30. If access, updation, insertion, and deletion are dependent on some well-defined strategic relative position within the data tank, observe, identify and define these positions. Indicate these positions in the fifth right sub-box. Some examples of strategic relative positions can be as follows:
a. Based on order of insertion: earliest, latest, after the latest insertion, before the earliest insertion, 3rd earliest, 4th latest, next relative to the current position as per insertion order, previous relative to the current position as per insertion order, and so on.

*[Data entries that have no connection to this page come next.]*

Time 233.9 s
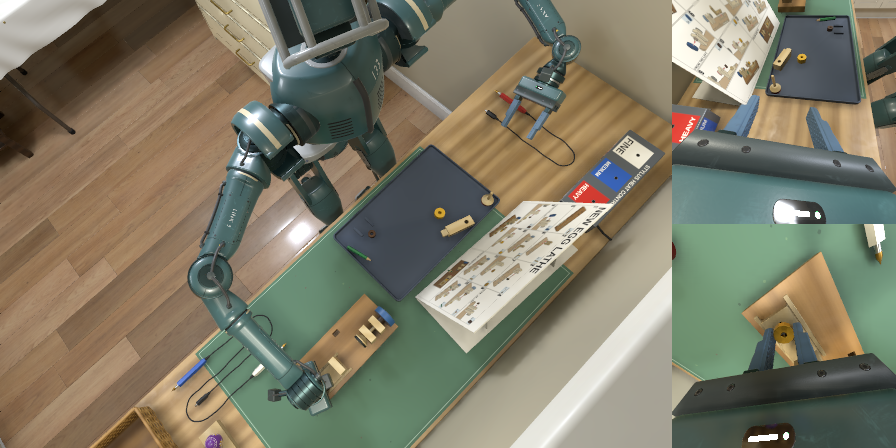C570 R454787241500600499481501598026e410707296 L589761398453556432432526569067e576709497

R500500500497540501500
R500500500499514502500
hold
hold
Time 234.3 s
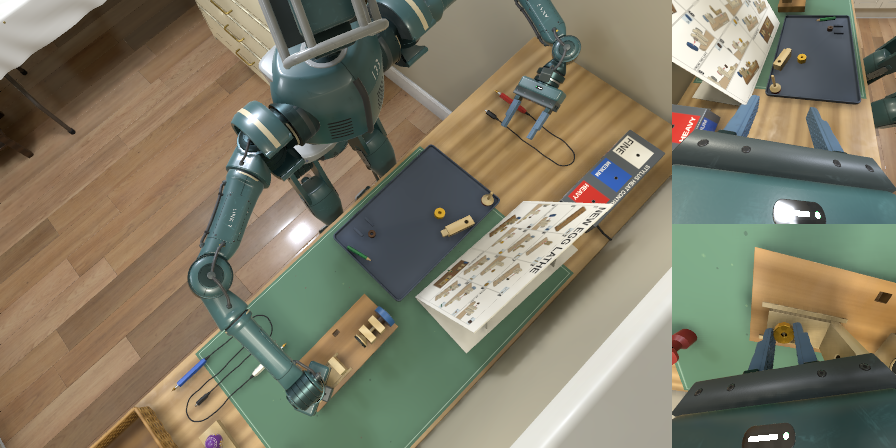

b. Based on the value: minimum, maximum, 3rd minimum in between a given range of values, in between an appropriate range of values, and so on
31. Your concept map should be hierarchical, i.e., it should gradually show more details in different diagrams rather than showing all the details in one diagram. Initially focus on the most critical aspects.
32. All the data tanks that have same abstractions of operations, ordering, strategic positions, pre-conditions, and post-conditions belong to same Abstract Data Type, e.g., stacks, queue, all binary tree, graph, table, data cube, octree, etc. (can be extended to the notion of ‘Class’).
If I recall correctly, the word ‘Data tank’ was used in 2003 by a 2nd year student, Abhishek Chauhan (2006 graduate).